In this study, the protective effects of hesperidin and PMFs of ECRP on H2O2-induced cytotoxicity in PC12 cells were investigated by several biochemical assays. The data showed that most PMFs and ECRP were neuroprotective against H2O2-induced cytotoxicity in PC12 cells by diverse mechanisms and can at least be attributed to their antioxidant properties such as reduction of MDA levels and improvement of SOD and GSH-Px activities. Unlike the widely studied nobiletin and tangeretin, the intracellular antioxidant activities of PMF3–6 have never been reported before. However, it is worth noting that hesperidin, PMF3 and PMF4 exhibited weaker antioxidant effects in this study compared with other PMFs did. Because of the aglycone thereof, hesperidin’s polar is so high that it can hardly penetrate the cell membrane. The relationship between structure and bioactivity of PMFs has been investigated (Kwaii et al., 2012; Vermeer et al., 2010). Increasing methoxyl groups on the B-ring moiety lowers the activities of PMFs by A-ring methoxylation. When the number of A-ring methoxyl groups is 0–3, attachment of more than two methoxyl groups on the B-ring moiety would completely diminish the activity. Although each of the PMFs with four methoxyl groups on the A-ring moiety is significantly active, the activity is continuously reduced by increasing B-ring methoxyl groups. On the contrary, increasing A-ring methoxyl groups enhances the activity. In the meantime, the position of methoxyl group on the B-ring moiety evidently affects the activity. The activity is decreased when a methoxyl group is attached to the 4’-position. In contrast, many 3’-methoxylated PMFs are remarkably active. In short, the different antioxidant effects of PMFs in this study can be ascribed to the increase of the A-ring or the B-ring methoxyl groups.

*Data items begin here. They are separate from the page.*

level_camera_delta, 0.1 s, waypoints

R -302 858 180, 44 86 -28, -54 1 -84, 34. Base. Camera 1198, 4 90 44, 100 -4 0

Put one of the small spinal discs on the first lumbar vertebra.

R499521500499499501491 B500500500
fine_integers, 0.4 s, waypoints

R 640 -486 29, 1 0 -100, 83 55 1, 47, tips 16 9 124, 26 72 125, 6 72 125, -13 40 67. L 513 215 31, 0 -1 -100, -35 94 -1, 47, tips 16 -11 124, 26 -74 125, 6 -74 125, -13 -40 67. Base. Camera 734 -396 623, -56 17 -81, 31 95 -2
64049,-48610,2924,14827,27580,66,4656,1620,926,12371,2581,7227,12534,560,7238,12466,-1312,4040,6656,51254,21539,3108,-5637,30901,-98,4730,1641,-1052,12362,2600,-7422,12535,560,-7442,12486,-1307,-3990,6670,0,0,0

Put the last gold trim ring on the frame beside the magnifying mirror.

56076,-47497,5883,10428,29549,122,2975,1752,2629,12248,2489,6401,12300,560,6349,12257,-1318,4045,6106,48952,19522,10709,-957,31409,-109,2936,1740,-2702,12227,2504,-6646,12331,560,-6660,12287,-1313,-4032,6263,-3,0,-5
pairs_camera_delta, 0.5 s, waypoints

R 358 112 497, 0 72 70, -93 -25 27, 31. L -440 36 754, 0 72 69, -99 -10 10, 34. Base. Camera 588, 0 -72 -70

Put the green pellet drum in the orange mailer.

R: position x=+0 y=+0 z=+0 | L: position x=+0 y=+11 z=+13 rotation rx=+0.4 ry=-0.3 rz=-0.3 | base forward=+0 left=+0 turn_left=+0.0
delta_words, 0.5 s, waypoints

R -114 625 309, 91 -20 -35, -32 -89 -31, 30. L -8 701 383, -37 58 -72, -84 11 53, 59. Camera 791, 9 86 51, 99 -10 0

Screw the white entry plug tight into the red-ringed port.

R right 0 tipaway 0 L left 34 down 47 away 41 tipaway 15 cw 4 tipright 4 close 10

Su et al. (2012) have investigated the effects of nobiletin and its metabolite 3’,4’-dihydroxy-5,6,7,8-tetramethoxyflavone (DTF) on radical-scavenging, GSH level, glutamate-cysteine ligase gene expression, heme oxygenase-1 (HO-1) gene expression, NF-kB activation and other signaling pathways. Only DTF, but not nobiletin, suppressed the intracellular ROS accumulation in H2O2-treated cells, and induced heme oxygenase-1 gene expression by suppressing the NF-kB activation. The action mechanisms of PMF derivatives based on the findings are being studied in our group.
To determine the contents of PMFs absorbed in blood, and to evaluate the bioavailability of PMFs in plant extract, the pharmacokinetics of nobiletin and tangeretin, which had maximum antioxidative components, were also studied. Compared with those of purified nobiletin and tangeretin in rat serum, the pharmacokinetic parameters in our study were different. The peak- reaching time of tangeretin in serum after administration of purified tangeretin was close to that of ECRP administration, while the administration of purified nobiletin rendered the peak serum level much earlier than that of ECRP did. The results may be attributed to the difference between pure compound and plant extract, as the latter was subject to interaction between constituents. In addition, the method was the first LC-UV quantitative assay of nobiletin and tangeretin in rat plasma samples following oral administration of ECRP. Being specific, sensitive, accurate and reproducible, the method was successfully applied to the pharmacokinetic studies of PMFs in biological samples. Given the valuable findings herein, the tissue distributions of nobiletin and tangeretin, especially their presence in brain, should be further studied.